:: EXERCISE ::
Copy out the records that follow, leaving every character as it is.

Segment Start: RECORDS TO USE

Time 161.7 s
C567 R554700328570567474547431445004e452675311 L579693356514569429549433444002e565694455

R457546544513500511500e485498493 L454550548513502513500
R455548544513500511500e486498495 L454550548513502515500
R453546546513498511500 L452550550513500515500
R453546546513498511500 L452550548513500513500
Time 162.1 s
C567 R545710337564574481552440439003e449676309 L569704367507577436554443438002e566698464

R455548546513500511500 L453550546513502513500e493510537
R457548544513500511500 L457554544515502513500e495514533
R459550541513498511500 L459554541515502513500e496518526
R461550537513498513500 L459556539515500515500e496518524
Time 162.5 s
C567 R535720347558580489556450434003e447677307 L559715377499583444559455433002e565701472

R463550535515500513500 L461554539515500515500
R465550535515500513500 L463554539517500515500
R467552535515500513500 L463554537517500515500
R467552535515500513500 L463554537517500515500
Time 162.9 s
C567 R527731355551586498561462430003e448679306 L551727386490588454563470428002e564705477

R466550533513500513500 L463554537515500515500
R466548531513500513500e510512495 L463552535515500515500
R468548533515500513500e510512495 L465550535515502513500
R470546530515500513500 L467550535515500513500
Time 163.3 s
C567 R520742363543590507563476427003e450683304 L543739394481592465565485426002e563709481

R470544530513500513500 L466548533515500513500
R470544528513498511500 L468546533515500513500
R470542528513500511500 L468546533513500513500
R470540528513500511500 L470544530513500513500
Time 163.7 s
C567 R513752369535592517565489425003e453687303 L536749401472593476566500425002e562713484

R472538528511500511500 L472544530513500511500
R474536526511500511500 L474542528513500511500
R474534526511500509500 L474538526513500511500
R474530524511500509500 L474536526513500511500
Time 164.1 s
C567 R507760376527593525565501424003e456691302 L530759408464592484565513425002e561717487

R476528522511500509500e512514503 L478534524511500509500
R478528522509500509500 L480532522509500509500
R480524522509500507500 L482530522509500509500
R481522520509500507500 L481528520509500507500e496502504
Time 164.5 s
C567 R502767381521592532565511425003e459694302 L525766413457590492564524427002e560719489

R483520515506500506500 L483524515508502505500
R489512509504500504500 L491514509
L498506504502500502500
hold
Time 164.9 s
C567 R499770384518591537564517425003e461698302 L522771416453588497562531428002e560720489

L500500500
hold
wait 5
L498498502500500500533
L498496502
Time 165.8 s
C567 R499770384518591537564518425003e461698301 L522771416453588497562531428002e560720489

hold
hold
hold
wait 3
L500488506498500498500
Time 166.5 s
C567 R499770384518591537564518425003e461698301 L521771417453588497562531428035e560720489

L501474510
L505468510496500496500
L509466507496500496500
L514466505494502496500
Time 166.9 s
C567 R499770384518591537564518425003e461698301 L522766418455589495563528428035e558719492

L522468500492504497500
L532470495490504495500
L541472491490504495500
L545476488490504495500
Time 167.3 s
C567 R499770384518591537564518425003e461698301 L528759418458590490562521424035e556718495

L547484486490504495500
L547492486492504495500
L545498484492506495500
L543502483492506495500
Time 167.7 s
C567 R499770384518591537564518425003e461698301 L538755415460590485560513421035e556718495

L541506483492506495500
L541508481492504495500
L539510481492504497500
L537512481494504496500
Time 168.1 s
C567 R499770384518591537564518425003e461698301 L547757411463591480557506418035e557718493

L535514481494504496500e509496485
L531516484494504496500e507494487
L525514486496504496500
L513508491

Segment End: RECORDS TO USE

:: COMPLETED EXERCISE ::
Time 161.7 s
C567 R554700328570567474547431445004e452675311 L579693356514569429549433444002e565694455

R457546544513500511500e485498493 L454550548513502513500
R455548544513500511500e486498495 L454550548513502515500
R453546546513498511500 L452550550513500515500
R453546546513498511500 L452550548513500513500
Time 162.1 s
C567 R545710337564574481552440439003e449676309 L569704367507577436554443438002e566698464

R455548546513500511500 L453550546513502513500e493510537
R457548544513500511500 L457554544515502513500e495514533
R459550541513498511500 L459554541515502513500e496518526
R461550537513498513500 L459556539515500515500e496518524
Time 162.5 s
C567 R535720347558580489556450434003e447677307 L559715377499583444559455433002e565701472

R463550535515500513500 L461554539515500515500
R465550535515500513500 L463554539517500515500
R467552535515500513500 L463554537517500515500
R467552535515500513500 L463554537517500515500
Time 162.9 s
C567 R527731355551586498561462430003e448679306 L551727386490588454563470428002e564705477

R466550533513500513500 L463554537515500515500
R466548531513500513500e510512495 L463552535515500515500
R468548533515500513500e510512495 L465550535515502513500
R470546530515500513500 L467550535515500513500
Time 163.3 s
C567 R520742363543590507563476427003e450683304 L543739394481592465565485426002e563709481

R470544530513500513500 L466548533515500513500
R470544528513498511500 L468546533515500513500
R470542528513500511500 L468546533513500513500
R470540528513500511500 L470544530513500513500
Time 163.7 s
C567 R513752369535592517565489425003e453687303 L536749401472593476566500425002e562713484

R472538528511500511500 L472544530513500511500
R474536526511500511500 L474542528513500511500
R474534526511500509500 L474538526513500511500
R474530524511500509500 L474536526513500511500
Time 164.1 s
C567 R507760376527593525565501424003e456691302 L530759408464592484565513425002e561717487

R476528522511500509500e512514503 L478534524511500509500
R478528522509500509500 L480532522509500509500
R480524522509500507500 L482530522509500509500
R481522520509500507500 L481528520509500507500e496502504
Time 164.5 s
C567 R502767381521592532565511425003e459694302 L525766413457590492564524427002e560719489

R483520515506500506500 L483524515508502505500
R489512509504500504500 L491514509
L498506504502500502500
hold
Time 164.9 s
C567 R499770384518591537564517425003e461698302 L522771416453588497562531428002e560720489

L500500500
hold
wait 5
L498498502500500500533
L498496502
Time 165.8 s
C567 R499770384518591537564518425003e461698301 L522771416453588497562531428002e560720489

hold
hold
hold
wait 3
L500488506498500498500
Time 166.5 s
C567 R499770384518591537564518425003e461698301 L521771417453588497562531428035e560720489

L501474510
L505468510496500496500
L509466507496500496500
L514466505494502496500
Time 166.9 s
C567 R499770384518591537564518425003e461698301 L522766418455589495563528428035e558719492

L522468500492504497500
L532470495490504495500
L541472491490504495500
L545476488490504495500
Time 167.3 s
C567 R499770384518591537564518425003e461698301 L528759418458590490562521424035e556718495

L547484486490504495500
L547492486492504495500
L545498484492506495500
L543502483492506495500
Time 167.7 s
C567 R499770384518591537564518425003e461698301 L538755415460590485560513421035e556718495

L541506483492506495500
L541508481492504495500
L539510481492504497500
L537512481494504496500
Time 168.1 s
C567 R499770384518591537564518425003e461698301 L547757411463591480557506418035e557718493

L535514481494504496500e509496485
L531516484494504496500e507494487
L525514486496504496500
L513508491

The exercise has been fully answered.